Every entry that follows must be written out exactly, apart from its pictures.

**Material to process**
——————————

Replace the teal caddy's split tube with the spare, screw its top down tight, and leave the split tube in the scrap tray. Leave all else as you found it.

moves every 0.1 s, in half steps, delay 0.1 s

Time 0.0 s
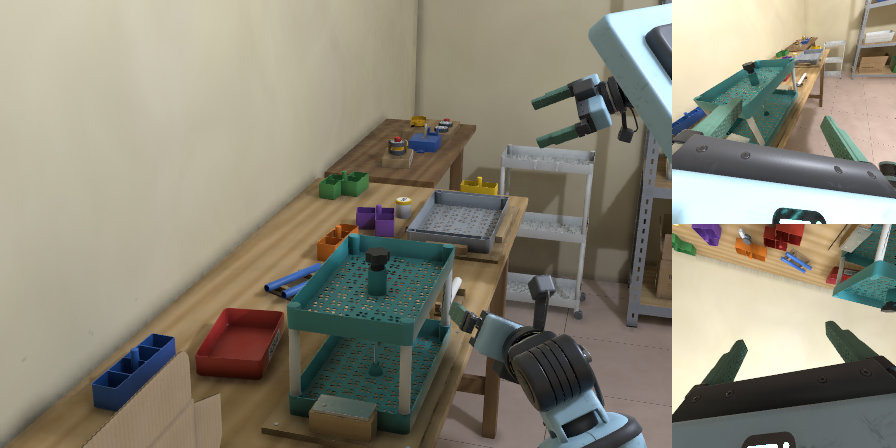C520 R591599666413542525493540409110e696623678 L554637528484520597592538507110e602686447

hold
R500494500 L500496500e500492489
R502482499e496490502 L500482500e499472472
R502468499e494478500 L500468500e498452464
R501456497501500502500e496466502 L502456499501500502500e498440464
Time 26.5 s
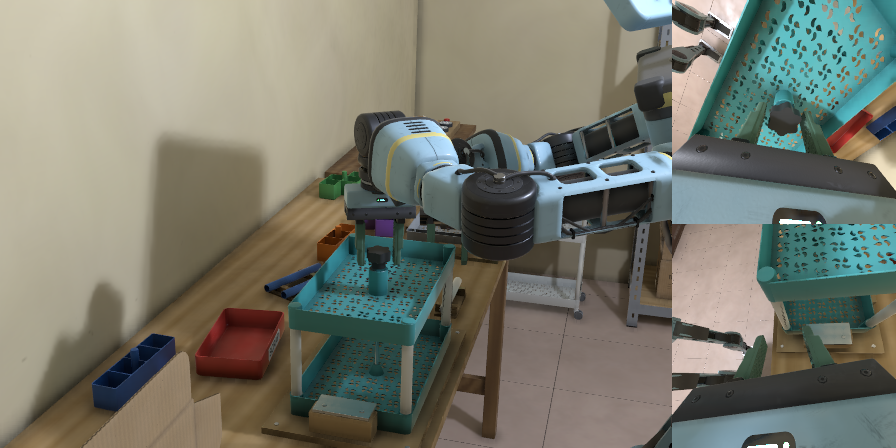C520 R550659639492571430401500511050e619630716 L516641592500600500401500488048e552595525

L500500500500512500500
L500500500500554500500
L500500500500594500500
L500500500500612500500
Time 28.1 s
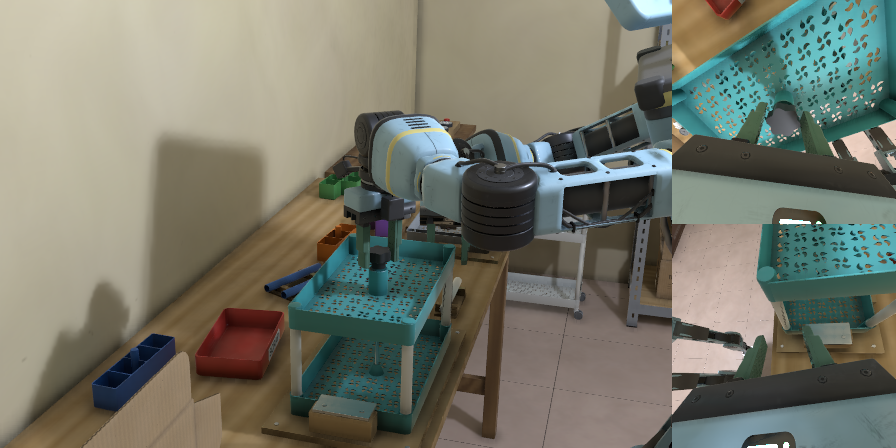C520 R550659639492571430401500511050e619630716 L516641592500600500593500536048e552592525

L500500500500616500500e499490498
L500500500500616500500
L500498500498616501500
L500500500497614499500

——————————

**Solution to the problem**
Replace the teal caddy's split tube with the spare, screw its top down tight, and leave the split tube in the scrap tray. Leave all else as you found it.

moves every 0.1 s, in half steps, delay 0.1 s

Time 0.0 s
C520 R591599666413542525493540409110e696623678 L554637528484520597592538507110e602686447

hold
R500494500 L500496500e500492489
R502482499e496490502 L500482500e499472472
R502468499e494478500 L500468500e498452464
R501456497501500502500e496466502 L502456499501500502500e498440464
Time 26.5 s
C520 R550659639492571430401500511050e619630716 L516641592500600500401500488048e552595525

L500500500500512500500
L500500500500554500500
L500500500500594500500
L500500500500612500500
Time 28.1 s
C520 R550659639492571430401500511050e619630716 L516641592500600500593500536048e552592525

L500500500500616500500e499490498
L500500500500616500500
L500498500498616501500
L500500500497614499500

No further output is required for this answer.